Simeon Dumdum Jr. wrote about Durado’s Shorts for the Shortjoyed, a collection of brief poems, in relation to compression and poetic imagination. Dumdum described the poems as possessing a “length of imagination” despite their short form.

Other writers have discussed the emotional, philosophical, and visual dimensions of Durado’s poetry. Lina Sagaral Reyes described his work in relation to transnational experience. Merlie M. Alunan characterized Durado as a poet of ordinary life and everyday speech. Poet Ester Tapia has also commented on the immediacy and sensory quality of his poems.

==Works==

| Original Title | English translation | Year | Translator/s |
|---|---|---|---|
| Dili Tanang Matagak Mahagbong | Not All That Drops Falls | 2008 | Merlie M. Alunan |
| Minugbo Alang sa Mugbo og Kalipay | Shorts for the Shortjoyed | 2009 | Anthony L. Kintanar |
| Lisay sa Bugan | A Swelling in the Loins | 2016 | Emmie Haidee Palapar and Anthony L. Kintanar |
| Pahinungod sa Di Hintungdan | To Whom It May Not Concern | 2017 | Marvi Gil, Gerard Pareja, Noel Villaflor, and Jeremiah Bondoc |
| Ang Nakayatak Kay Nayatakan | Who Steps Upon Is Stepped Upon | 2021 | Anthony L. Kintanar, Michael U. Obenieta, Delora Sales-Simbajon, and Catherine S. Viado |
| Tabyog sa Way Kinutoban | Swinging Without End | 2023 | Don Pagusara |

==Awards==
- 2023: 1st Prize, Bienvenido Lumbera Prize for Cebuano Poetry
- 2023: Winner, Philippine National Book Award for Who Steps Upon is Stepped Upon
- 2022: 1st Prize, Bienvenido Lumbera Prize for Cebuano Poetry
- 2019: Grand Prize, 39th Cebu Popular Music Festival for "Hugot Pas Huot" (Lyricist)
- 2019: International Book Award Finalist for To Whom It May Not Concern
- 2019: Second Prize, 1st Visayan Music Awards for "Balitaw" (Lyricist)
- 2019: Vicente Ranudo Literary Excellence Award
- 2017: VisCom Knight Fellowship (Ohio University)
- 2017: NCCA Writers' Prize
- 2012: Writer of the Year (Bathalad Inc.)
- 2002: Faigao Prize (University of San Carlos - Cebuano Studies Center)
- 2000: Lacaba Prize for Cebuano Poetry

==Design and visual journalism==
As designer, illustrator, and art director, Durado's work has won international honors from the Society for News Design, the Society of Publication Designers, the Society of Illustrators, the Type Director's Club, the Malofiej Infographics Awards, Communication Arts Magazine, Creative Quarterly Journal, and HOW Design Magazine.

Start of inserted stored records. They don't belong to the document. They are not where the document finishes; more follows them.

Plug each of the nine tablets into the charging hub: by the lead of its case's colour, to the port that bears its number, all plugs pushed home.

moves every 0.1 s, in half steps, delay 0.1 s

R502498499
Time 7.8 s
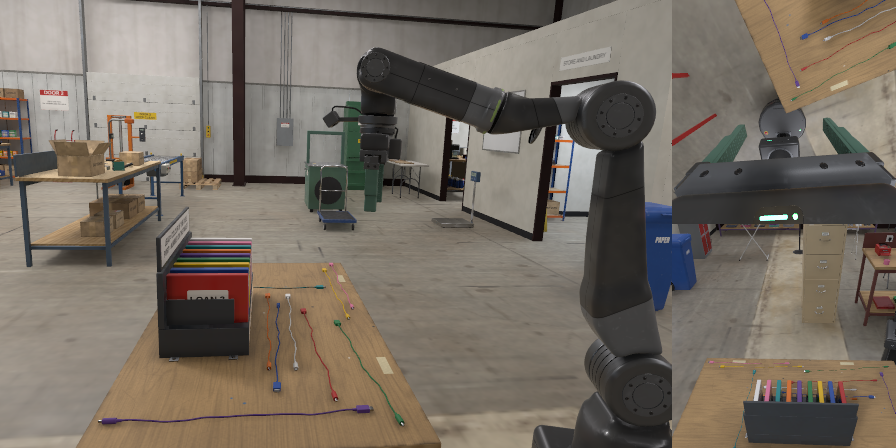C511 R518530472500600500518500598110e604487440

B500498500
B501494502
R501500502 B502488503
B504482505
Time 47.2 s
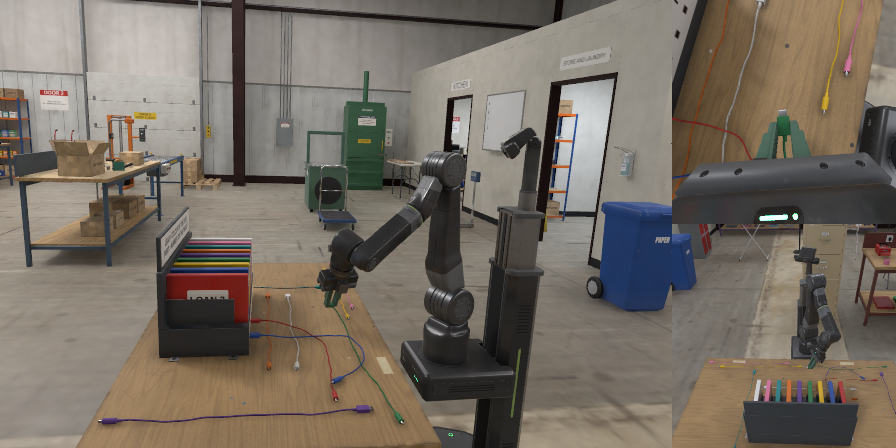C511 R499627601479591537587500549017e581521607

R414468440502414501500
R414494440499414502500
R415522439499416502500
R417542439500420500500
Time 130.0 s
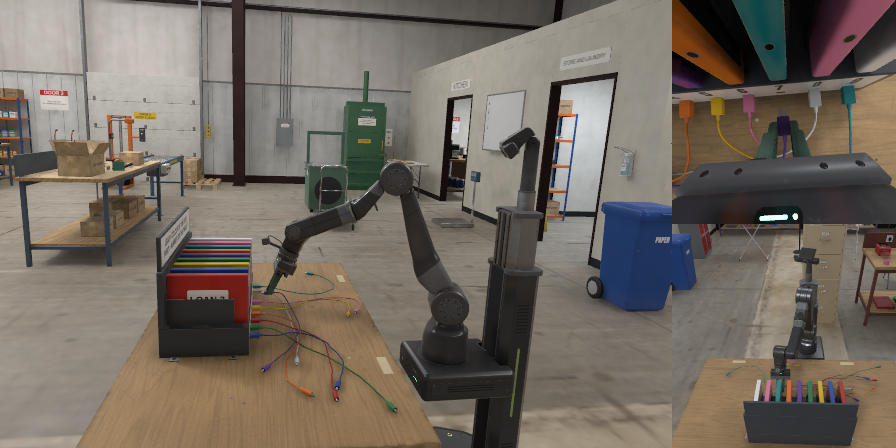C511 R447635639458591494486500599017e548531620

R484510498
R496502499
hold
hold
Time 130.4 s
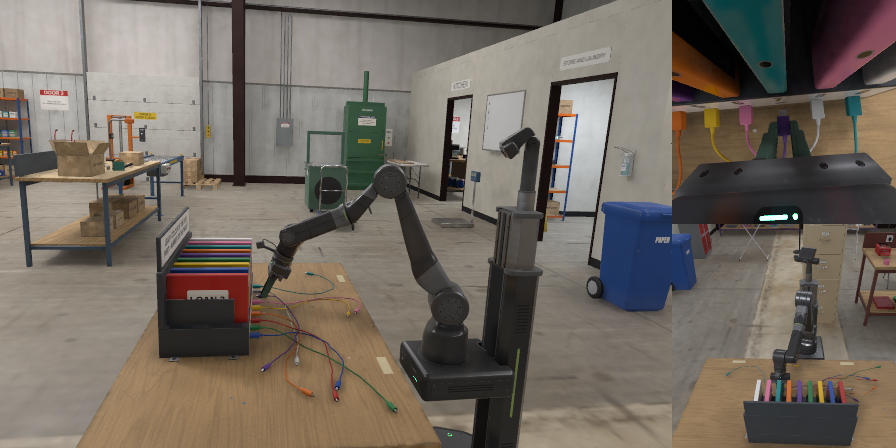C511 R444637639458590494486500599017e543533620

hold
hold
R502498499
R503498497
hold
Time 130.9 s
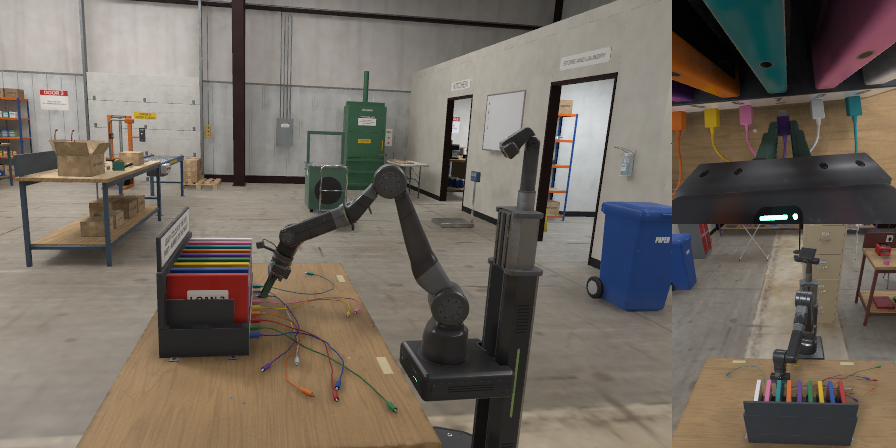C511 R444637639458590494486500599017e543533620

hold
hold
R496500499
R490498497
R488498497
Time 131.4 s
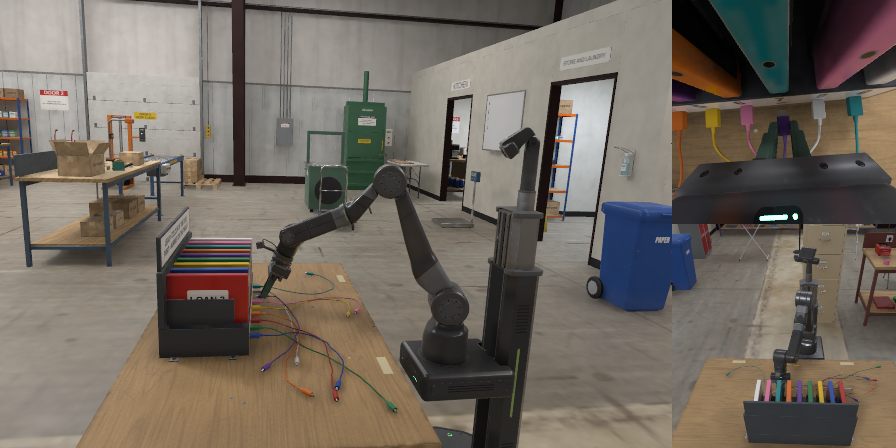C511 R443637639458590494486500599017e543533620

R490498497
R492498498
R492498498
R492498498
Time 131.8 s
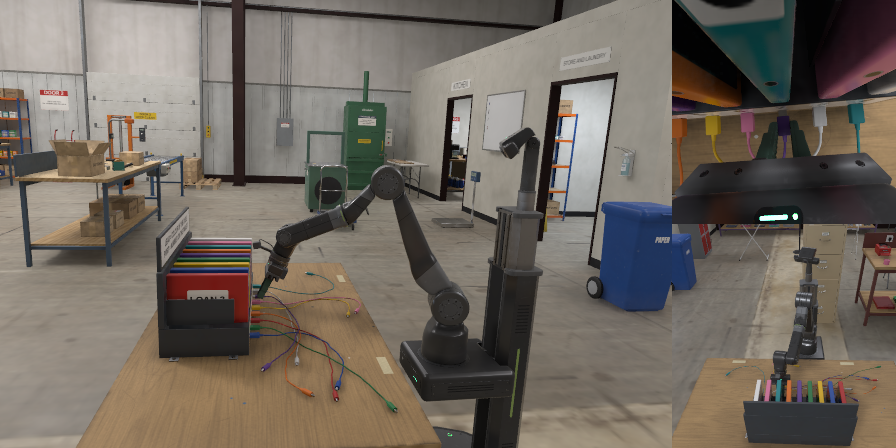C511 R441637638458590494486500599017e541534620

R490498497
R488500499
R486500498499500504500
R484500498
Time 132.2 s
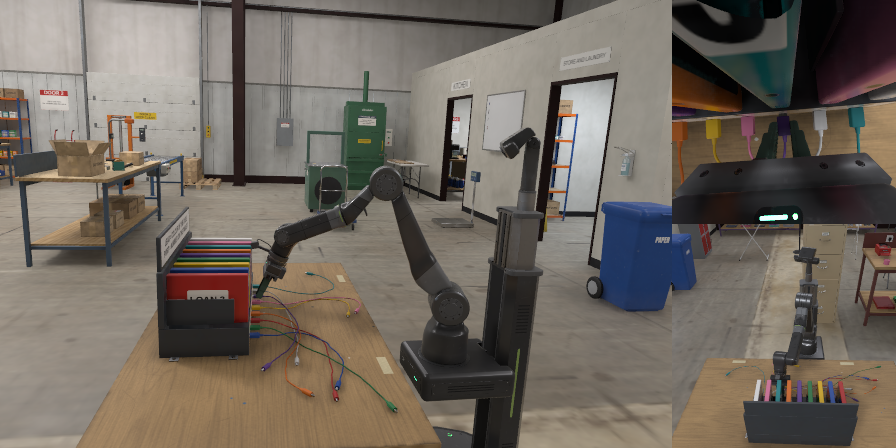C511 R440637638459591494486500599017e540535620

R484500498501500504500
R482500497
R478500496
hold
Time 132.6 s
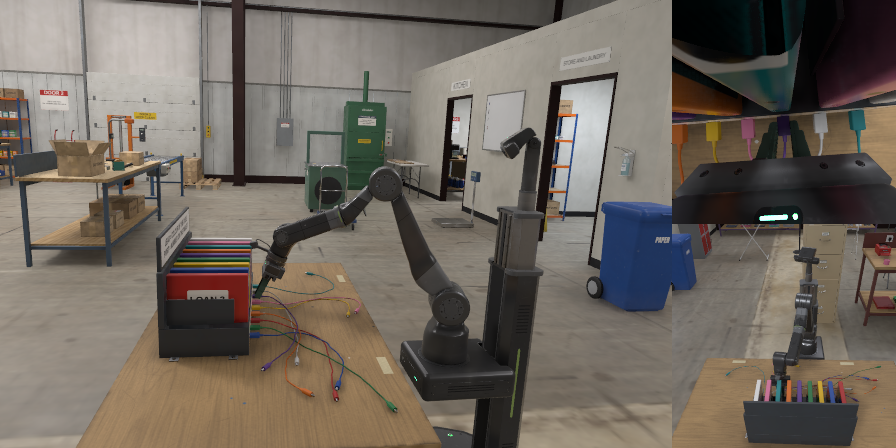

Durado helped launch and redesign more than a dozen magazine and newspaper titles in Europe, the Middle East, Africa, and Asia, and had served as a speaker to design conferences in the United States, Turkey, Ukraine, UAE, India, Indonesia, Bangladesh, and the Philippines.

His works are featured and cited in the books and periodicals, including The Newspaper Designer's Handbook (7th Edition / McGraw-Hill), All About Mags (Sendpoints Publishing), Creative Anarchy: How to Break the Rules of Graphic Design for Creative Success (How Books),, and Mastering Type (Bloomsbury Publishing).